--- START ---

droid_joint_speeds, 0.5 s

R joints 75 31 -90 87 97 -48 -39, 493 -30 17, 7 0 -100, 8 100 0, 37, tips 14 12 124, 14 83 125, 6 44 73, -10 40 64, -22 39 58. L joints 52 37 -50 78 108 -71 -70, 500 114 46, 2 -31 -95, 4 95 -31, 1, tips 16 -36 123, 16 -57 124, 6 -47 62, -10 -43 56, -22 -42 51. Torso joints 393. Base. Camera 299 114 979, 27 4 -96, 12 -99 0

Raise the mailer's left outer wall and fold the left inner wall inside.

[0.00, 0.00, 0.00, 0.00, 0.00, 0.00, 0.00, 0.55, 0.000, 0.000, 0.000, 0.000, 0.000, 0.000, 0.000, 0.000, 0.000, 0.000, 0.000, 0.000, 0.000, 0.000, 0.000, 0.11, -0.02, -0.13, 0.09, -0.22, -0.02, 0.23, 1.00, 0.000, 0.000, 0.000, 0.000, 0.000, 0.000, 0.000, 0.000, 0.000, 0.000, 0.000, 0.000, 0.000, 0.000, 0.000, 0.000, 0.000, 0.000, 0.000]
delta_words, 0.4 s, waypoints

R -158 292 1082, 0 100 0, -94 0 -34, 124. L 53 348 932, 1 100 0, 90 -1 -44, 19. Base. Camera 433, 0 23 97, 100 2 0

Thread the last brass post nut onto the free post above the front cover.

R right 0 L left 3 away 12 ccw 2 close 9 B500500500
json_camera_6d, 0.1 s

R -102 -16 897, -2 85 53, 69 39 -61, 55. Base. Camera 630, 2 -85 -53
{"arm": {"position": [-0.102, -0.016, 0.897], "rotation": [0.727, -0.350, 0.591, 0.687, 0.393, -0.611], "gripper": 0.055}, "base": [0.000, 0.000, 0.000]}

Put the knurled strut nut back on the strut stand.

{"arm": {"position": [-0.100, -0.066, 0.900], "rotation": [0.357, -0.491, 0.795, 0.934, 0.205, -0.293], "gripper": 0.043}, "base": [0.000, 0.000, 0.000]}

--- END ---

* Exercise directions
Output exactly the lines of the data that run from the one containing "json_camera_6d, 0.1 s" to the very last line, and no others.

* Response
json_camera_6d, 0.1 s

R -102 -16 897, -2 85 53, 69 39 -61, 55. Base. Camera 630, 2 -85 -53
{"arm": {"position": [-0.102, -0.016, 0.897], "rotation": [0.727, -0.350, 0.591, 0.687, 0.393, -0.611], "gripper": 0.055}, "base": [0.000, 0.000, 0.000]}

Put the knurled strut nut back on the strut stand.

{"arm": {"position": [-0.100, -0.066, 0.900], "rotation": [0.357, -0.491, 0.795, 0.934, 0.205, -0.293], "gripper": 0.043}, "base": [0.000, 0.000, 0.000]}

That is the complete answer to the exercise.